From: Peter Crosthwaite
Subject: Re: [Qemu-devel] [RFC] block: Removed coroutine ownership assumption
Date: Fri, 22 Jun 2012 18:20:55 +1000

On Fri, Jun 22, 2012 at 5:49 PM, Kevin Wolf <address@hidden> wrote:
> Am 22.06.2012 08:44, schrieb Peter A. G. Crosthwaite:
>> The block layer assumes that it is the only user of coroutines -
>> The qemu_in_coroutine() is used to determine if a function is in one of the
>> block layers coroutines, which is flawed. I.E. If a client (e.g. a device or
>> a machine model) of the block layer uses couroutine itself, the block layer
>> will identify the callers coroutines as its own, and may falsely yield the
>> calling coroutine (instead of creating its own to yield).
>> AFAICT, there are no conflicts in the QEMU master here yet, but its kind of 
>> an
>> issue, as anyone who comes along and used coroutines and the block layer
>> together is going to run into some very obscure and hard to debug race
>> conditions.
>> Signed-off-by: Peter A. G. Crosthwaite <address@hidden>
> What does your coroutine caller look like that this is a problem?

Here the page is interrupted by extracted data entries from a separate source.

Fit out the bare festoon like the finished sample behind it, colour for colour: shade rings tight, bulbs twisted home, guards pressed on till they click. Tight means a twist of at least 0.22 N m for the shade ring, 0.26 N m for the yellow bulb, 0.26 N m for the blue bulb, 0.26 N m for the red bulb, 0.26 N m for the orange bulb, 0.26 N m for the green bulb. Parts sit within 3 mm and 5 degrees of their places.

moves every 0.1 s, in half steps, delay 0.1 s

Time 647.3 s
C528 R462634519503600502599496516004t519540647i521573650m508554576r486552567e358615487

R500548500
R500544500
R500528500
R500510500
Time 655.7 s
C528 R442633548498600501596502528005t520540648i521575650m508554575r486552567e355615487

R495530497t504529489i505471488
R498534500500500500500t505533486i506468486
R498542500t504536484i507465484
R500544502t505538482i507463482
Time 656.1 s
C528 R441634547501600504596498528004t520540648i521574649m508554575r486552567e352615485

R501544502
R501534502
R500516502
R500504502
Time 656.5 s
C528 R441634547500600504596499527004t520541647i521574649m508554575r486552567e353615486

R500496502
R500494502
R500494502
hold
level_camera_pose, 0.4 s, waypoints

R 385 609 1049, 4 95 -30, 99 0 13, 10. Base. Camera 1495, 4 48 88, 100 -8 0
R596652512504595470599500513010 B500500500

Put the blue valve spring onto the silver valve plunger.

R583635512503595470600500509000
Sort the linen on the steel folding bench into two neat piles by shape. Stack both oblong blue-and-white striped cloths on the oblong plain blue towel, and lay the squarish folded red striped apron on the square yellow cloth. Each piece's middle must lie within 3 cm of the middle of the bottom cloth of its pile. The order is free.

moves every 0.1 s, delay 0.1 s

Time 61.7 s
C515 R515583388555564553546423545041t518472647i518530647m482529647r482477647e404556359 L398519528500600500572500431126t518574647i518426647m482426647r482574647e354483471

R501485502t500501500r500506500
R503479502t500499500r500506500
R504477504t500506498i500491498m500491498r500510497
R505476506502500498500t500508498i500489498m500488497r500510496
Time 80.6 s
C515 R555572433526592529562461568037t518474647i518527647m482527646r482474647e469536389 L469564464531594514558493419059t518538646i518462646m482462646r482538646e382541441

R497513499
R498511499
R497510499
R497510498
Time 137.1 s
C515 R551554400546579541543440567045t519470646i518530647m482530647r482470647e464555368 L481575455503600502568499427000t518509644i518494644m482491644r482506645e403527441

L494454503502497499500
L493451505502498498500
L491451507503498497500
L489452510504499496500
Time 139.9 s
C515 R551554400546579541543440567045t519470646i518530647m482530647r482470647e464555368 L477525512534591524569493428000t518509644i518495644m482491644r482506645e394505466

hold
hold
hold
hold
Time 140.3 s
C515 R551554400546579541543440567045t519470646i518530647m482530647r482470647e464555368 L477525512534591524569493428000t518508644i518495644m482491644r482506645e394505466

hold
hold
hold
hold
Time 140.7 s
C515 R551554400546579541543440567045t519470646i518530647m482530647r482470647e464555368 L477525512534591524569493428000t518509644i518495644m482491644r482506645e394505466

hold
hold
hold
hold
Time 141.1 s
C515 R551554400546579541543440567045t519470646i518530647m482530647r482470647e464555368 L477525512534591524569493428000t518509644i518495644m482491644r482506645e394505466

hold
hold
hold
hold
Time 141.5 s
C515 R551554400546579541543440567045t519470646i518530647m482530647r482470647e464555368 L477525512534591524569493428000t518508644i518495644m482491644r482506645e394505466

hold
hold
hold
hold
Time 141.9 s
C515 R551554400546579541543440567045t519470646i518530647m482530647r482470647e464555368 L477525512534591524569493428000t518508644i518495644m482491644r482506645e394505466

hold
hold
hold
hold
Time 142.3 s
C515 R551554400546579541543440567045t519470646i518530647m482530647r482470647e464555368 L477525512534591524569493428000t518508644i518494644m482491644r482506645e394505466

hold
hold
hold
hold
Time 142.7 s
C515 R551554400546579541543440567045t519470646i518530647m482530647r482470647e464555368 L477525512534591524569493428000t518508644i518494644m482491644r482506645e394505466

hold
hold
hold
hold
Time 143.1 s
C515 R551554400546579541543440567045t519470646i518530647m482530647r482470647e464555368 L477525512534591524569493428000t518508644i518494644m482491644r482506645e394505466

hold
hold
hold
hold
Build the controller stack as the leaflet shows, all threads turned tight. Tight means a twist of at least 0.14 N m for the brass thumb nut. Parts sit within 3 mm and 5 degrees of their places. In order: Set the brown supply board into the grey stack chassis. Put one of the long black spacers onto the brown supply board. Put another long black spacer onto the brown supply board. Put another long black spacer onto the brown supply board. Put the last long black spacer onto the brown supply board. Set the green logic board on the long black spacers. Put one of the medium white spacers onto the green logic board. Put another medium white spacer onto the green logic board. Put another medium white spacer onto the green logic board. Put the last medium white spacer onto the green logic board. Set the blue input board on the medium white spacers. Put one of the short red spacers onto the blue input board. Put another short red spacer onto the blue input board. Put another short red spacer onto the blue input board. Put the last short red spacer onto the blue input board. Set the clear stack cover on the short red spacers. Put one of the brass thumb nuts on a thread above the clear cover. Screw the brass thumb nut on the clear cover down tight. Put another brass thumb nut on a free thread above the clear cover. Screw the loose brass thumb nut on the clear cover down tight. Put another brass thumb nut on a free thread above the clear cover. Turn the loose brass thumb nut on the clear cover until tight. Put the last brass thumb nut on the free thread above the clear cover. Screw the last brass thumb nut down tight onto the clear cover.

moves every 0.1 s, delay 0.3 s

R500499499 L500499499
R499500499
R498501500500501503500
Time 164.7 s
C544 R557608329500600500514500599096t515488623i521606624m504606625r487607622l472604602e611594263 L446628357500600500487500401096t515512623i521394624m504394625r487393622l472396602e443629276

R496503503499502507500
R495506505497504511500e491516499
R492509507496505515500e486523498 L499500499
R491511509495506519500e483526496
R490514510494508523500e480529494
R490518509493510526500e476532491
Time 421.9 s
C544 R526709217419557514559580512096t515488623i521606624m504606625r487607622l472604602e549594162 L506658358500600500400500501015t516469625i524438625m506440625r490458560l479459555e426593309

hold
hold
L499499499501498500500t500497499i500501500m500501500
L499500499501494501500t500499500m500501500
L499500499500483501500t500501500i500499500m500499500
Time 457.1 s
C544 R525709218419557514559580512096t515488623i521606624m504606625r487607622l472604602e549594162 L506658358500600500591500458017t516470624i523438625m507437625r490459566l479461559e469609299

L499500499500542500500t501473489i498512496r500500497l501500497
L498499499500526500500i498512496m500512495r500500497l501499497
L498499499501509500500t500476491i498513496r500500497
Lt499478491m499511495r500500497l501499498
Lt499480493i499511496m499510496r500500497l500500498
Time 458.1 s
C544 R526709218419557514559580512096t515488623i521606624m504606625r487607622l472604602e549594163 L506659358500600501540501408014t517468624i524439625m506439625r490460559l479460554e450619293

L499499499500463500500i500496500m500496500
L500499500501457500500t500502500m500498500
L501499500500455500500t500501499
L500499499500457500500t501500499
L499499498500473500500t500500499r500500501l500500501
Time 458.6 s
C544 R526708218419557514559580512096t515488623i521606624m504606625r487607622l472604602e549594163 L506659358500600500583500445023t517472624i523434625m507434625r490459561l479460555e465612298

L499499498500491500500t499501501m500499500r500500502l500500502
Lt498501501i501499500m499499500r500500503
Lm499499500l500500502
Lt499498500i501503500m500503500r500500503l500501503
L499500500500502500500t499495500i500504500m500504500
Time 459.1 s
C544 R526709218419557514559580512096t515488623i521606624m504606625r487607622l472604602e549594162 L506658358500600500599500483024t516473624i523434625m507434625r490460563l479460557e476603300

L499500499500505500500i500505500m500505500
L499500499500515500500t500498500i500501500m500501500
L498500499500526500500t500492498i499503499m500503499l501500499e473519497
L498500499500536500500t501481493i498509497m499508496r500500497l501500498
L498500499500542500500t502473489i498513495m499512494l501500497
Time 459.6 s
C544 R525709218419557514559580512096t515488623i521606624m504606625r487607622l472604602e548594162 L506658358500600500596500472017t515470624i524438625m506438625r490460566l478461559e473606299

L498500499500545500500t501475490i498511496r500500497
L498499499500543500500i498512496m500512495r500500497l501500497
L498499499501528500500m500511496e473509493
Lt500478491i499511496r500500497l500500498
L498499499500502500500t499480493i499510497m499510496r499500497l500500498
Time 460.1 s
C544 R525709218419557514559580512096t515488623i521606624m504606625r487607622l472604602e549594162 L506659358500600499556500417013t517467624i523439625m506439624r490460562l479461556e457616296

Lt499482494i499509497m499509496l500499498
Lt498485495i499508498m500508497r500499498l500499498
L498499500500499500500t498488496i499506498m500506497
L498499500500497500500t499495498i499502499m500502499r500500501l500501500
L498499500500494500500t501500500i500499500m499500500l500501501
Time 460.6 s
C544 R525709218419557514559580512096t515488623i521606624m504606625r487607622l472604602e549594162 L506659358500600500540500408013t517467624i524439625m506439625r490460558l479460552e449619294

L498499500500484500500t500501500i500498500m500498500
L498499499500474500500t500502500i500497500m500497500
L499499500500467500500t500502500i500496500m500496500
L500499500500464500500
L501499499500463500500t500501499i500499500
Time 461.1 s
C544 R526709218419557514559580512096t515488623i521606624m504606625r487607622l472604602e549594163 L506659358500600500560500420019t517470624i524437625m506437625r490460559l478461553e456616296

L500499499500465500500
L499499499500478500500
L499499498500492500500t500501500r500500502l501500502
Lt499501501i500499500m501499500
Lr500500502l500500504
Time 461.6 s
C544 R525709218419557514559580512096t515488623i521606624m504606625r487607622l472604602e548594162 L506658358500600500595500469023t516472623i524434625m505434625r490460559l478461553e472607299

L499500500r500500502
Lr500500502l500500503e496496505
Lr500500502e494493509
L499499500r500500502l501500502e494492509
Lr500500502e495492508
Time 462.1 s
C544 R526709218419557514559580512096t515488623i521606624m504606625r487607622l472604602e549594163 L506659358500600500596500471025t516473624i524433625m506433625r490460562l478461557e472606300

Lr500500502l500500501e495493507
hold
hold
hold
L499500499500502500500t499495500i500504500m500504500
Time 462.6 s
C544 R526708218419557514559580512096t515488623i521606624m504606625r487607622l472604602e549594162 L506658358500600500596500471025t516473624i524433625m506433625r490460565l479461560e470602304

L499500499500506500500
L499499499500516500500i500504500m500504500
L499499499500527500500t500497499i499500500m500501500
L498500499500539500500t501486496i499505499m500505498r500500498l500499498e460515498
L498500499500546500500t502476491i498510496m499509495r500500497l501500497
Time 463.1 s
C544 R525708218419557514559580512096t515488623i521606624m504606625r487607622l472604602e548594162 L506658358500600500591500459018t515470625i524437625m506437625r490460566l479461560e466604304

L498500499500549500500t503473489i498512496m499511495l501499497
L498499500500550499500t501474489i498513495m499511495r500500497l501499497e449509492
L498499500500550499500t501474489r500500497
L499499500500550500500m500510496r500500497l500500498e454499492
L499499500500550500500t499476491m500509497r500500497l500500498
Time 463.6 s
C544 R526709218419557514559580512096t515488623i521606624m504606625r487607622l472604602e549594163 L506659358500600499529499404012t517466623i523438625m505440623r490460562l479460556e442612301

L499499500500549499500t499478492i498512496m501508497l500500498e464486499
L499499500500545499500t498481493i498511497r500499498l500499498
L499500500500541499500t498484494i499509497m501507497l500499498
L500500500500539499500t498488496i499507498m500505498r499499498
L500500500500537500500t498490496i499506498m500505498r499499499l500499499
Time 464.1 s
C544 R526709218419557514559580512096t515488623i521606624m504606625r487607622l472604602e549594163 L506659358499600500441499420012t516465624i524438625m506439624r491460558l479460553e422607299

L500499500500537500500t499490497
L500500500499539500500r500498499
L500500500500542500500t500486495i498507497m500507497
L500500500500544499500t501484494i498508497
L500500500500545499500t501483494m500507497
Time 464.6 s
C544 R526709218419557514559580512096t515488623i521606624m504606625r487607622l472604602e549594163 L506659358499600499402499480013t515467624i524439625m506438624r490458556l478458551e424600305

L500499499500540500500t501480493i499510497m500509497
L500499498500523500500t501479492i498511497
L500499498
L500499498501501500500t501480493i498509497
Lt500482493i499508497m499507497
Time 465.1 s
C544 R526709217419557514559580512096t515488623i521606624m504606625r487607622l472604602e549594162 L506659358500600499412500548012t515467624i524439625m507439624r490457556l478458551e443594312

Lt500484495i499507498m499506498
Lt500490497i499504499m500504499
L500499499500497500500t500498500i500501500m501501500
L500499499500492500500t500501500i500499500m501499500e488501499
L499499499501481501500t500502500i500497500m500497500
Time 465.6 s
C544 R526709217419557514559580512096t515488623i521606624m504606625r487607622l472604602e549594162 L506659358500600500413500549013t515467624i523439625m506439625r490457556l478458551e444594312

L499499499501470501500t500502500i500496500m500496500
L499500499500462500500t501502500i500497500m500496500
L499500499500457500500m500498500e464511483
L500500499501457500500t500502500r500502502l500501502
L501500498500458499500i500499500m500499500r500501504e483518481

Its a machine model that instantiated some block devices concurrently.
Theres some chicken-and-egg issues with the instantiation such that
they have the happen concurrently. One device instantiates a block
device (pflash_cfi_01) from coroutine context. block then check
qemu_in_coroutine() which returns true so it uses my coroutine for its
inner workings, whereas if it were a normal machine model it would
kick of its own coroutine to do its block stuff.

> it make assumptions about the number of yields or anything like that?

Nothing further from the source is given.